In the week of International Women’s Day, we have a chance to reflect on how far women’s rights have progressed globally, but also on the work which remains to be done if we are to see women treated as equals.
Whether in the shocking comments of the perpetrators and defence lawyers in the horrific gang rape of Jyoti Singh in India, the struggle of women to get equal access to education, the abuse that is female genital mutilation, or the marrying of prepubescent girls as child brides, it’s clear that to be born a girl is to have one’s life prospects and rights severely curtailed.
Women here enjoy a level of protection and equality under the law enviable to many, yet full equality remains a work-in-progress.
Having always worked in predominantly male environments, whether engineering or politics, I know just how rewarding careers in “non-traditional” sectors can be.
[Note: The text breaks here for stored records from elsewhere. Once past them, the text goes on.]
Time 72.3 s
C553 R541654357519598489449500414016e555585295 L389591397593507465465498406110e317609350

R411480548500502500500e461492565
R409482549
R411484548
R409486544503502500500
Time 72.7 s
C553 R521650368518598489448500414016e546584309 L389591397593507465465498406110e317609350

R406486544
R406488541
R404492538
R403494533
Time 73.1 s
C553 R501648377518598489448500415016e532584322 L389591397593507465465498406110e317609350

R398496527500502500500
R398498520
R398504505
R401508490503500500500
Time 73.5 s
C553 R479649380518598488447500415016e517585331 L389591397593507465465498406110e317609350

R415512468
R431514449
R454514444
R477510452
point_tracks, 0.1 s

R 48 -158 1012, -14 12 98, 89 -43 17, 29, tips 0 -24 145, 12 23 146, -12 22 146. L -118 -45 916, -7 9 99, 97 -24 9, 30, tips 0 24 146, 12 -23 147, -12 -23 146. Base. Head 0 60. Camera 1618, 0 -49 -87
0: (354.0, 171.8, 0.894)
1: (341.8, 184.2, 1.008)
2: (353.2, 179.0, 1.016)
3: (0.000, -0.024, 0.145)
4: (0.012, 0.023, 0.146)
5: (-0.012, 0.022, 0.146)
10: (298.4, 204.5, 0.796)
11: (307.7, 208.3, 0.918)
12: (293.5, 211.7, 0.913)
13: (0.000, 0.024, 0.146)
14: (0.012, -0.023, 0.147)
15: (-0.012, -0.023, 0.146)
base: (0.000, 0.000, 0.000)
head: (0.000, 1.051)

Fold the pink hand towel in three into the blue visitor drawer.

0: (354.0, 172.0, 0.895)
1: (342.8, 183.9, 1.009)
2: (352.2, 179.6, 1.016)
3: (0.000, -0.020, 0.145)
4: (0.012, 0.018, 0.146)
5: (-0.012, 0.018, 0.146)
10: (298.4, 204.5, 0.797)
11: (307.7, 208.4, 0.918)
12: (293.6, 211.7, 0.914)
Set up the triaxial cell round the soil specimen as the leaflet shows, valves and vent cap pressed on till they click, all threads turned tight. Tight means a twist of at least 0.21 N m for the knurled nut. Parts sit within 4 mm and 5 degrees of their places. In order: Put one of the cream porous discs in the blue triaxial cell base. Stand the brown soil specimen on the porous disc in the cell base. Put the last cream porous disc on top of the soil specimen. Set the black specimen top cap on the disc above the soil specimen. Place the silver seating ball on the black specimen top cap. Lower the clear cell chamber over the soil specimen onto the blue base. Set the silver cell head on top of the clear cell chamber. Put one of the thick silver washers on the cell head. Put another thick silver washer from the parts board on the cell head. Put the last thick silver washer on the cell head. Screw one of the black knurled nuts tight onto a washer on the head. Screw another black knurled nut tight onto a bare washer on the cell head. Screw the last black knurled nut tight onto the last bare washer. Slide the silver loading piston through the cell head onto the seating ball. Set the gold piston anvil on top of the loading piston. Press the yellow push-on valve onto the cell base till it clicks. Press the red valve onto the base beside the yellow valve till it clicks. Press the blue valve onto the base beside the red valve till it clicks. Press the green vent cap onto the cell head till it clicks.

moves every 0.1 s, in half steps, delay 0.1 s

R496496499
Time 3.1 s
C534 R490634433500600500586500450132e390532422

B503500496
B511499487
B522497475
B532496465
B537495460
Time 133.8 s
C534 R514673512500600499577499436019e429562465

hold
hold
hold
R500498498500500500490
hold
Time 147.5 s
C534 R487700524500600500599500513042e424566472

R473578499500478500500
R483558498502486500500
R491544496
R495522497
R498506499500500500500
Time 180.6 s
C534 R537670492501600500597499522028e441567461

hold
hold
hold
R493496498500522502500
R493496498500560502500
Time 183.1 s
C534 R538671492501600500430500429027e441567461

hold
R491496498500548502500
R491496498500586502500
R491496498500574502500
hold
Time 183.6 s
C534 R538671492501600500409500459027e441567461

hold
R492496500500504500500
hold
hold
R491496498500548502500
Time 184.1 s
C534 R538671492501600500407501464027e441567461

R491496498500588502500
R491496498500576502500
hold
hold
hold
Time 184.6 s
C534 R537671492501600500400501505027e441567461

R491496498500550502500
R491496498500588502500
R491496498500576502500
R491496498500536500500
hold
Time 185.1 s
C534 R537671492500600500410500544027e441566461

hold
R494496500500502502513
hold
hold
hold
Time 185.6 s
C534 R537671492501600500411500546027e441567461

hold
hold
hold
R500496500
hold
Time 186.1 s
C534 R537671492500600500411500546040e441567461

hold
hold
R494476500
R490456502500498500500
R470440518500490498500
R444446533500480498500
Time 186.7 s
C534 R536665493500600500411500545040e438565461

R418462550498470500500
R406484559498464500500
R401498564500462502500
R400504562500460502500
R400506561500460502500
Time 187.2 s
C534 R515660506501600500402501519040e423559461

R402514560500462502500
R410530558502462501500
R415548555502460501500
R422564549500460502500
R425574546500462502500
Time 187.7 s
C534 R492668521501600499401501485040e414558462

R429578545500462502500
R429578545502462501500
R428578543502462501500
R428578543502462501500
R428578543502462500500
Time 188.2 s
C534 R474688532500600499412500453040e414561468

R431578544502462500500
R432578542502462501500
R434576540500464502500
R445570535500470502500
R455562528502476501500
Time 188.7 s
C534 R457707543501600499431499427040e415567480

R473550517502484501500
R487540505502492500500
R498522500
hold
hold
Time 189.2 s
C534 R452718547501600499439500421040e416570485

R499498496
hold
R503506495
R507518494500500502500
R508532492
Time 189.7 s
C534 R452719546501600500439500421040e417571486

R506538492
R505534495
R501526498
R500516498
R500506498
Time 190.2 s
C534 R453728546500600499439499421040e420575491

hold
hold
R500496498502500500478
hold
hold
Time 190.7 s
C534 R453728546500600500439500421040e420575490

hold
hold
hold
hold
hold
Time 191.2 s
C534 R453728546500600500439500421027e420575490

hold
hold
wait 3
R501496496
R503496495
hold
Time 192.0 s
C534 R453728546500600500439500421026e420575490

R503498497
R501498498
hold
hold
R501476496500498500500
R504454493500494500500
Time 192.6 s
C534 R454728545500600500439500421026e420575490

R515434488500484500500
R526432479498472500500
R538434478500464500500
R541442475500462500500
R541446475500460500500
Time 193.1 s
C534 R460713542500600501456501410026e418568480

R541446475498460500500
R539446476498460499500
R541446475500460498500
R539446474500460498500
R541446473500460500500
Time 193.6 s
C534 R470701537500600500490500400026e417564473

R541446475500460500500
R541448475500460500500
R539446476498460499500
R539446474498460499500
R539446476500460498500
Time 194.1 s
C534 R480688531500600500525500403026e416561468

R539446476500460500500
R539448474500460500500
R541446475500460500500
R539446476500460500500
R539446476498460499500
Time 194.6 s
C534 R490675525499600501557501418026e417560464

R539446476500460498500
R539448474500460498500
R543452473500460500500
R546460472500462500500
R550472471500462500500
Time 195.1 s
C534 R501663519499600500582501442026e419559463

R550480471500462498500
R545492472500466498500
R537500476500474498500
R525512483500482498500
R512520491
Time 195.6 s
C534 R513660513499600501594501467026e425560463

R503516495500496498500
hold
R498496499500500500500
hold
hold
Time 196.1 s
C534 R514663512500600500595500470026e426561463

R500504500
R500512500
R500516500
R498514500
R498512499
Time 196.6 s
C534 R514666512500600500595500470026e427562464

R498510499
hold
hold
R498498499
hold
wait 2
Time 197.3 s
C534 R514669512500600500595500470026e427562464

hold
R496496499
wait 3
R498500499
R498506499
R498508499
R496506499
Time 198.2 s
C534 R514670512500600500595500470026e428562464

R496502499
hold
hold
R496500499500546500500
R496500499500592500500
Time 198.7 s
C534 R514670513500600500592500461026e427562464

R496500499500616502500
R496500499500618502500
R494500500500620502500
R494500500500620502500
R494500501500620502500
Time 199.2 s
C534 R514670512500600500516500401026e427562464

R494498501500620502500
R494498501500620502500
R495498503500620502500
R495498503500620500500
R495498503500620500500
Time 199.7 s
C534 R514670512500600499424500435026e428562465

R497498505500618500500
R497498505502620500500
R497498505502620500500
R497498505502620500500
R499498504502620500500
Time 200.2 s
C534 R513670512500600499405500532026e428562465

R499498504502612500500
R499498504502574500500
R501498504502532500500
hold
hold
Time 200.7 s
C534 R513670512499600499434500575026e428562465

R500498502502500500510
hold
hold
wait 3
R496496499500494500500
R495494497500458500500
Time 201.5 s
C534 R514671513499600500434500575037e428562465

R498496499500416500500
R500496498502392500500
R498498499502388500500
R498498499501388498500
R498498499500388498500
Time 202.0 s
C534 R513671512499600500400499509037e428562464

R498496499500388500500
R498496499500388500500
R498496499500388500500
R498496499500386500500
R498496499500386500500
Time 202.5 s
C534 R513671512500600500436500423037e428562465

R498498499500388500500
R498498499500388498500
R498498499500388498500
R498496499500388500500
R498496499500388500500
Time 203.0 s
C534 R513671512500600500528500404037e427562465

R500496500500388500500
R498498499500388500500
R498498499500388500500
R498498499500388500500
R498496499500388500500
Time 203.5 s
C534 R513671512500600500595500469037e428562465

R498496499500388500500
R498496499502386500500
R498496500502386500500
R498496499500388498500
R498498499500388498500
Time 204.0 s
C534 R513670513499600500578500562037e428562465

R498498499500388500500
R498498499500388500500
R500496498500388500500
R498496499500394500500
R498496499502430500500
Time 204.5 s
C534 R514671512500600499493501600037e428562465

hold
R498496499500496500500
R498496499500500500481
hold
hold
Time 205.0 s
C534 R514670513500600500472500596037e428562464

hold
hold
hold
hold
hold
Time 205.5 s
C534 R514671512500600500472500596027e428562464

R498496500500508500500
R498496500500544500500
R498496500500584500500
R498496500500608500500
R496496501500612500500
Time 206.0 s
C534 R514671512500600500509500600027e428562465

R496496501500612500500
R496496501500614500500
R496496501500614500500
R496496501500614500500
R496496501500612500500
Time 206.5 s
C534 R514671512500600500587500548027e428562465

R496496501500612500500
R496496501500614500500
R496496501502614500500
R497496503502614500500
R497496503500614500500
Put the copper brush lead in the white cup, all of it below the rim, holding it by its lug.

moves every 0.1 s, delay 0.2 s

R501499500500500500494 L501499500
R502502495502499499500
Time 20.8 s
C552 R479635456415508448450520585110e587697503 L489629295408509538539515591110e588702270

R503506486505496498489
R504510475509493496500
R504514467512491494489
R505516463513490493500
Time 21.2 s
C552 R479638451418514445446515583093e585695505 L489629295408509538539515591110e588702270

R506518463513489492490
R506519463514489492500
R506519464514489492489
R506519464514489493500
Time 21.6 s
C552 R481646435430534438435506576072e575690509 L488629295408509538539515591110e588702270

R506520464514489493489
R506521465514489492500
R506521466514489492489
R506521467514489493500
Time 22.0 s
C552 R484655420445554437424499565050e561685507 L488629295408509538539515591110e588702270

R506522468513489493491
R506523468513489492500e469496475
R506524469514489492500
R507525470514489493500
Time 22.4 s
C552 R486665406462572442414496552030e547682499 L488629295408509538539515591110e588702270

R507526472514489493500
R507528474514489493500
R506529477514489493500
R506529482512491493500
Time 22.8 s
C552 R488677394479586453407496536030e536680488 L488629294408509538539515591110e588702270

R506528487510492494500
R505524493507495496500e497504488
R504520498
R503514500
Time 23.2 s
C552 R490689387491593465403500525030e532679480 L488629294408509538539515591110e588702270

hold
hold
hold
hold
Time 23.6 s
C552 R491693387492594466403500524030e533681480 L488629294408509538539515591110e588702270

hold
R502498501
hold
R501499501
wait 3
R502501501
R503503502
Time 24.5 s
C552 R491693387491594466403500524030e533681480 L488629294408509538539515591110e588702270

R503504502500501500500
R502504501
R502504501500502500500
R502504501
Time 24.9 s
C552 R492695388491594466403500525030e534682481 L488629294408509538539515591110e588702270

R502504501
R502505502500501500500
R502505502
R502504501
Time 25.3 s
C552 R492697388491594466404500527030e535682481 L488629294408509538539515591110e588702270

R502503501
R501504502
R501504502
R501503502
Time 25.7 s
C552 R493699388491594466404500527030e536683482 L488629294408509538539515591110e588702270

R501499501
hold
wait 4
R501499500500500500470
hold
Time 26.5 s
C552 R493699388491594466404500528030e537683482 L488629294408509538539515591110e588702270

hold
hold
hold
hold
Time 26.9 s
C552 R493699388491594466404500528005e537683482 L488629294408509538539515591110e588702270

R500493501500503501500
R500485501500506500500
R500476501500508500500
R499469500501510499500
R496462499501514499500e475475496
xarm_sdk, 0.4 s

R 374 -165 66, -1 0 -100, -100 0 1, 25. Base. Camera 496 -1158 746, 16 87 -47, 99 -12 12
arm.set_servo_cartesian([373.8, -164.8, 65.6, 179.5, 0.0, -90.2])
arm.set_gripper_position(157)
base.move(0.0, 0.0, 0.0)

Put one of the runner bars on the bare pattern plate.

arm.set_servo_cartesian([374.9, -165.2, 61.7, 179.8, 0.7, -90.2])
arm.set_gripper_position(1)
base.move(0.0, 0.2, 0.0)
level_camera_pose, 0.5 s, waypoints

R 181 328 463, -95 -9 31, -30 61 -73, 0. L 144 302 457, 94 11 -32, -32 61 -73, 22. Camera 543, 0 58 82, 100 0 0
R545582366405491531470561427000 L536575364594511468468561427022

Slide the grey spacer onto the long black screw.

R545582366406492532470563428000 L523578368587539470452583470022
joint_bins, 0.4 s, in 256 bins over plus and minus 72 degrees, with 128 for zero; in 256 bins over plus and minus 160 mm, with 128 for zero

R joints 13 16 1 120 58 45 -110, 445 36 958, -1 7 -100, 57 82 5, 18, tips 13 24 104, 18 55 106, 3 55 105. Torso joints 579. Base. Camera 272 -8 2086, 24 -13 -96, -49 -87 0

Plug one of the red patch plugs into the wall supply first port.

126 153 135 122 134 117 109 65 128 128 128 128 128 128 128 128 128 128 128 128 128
Sadly, we still have a significant under-representation of women in such fields.
Though there is agreement that we need to address the imbalance, there is less about what action we should take.
Many advocate quotas, or all-female candidate lists, to speed up change. However, I believe such positive discrimination is not the answer.
It is still discrimination and means someone is being disadvantaged. It’s also demeaning to women to suggest they cannot win on merit and undermines the credibility of women appointed to the role.
I prefer affirmative action. Providing training, support and guidance for women, political parties and institutions to ensure selection processes and how business is conducted doesn’t create barriers to women’s participation.
That, matched with active encouragement of women to step forward, can make a real difference.
While the focus is often on elected representatives, we also need women in senior management roles in politics if the culture of organisations is to change.
It is no accident that Alliance has a positive record both in management and elected representation, or that it has been achieved without the use of quotas.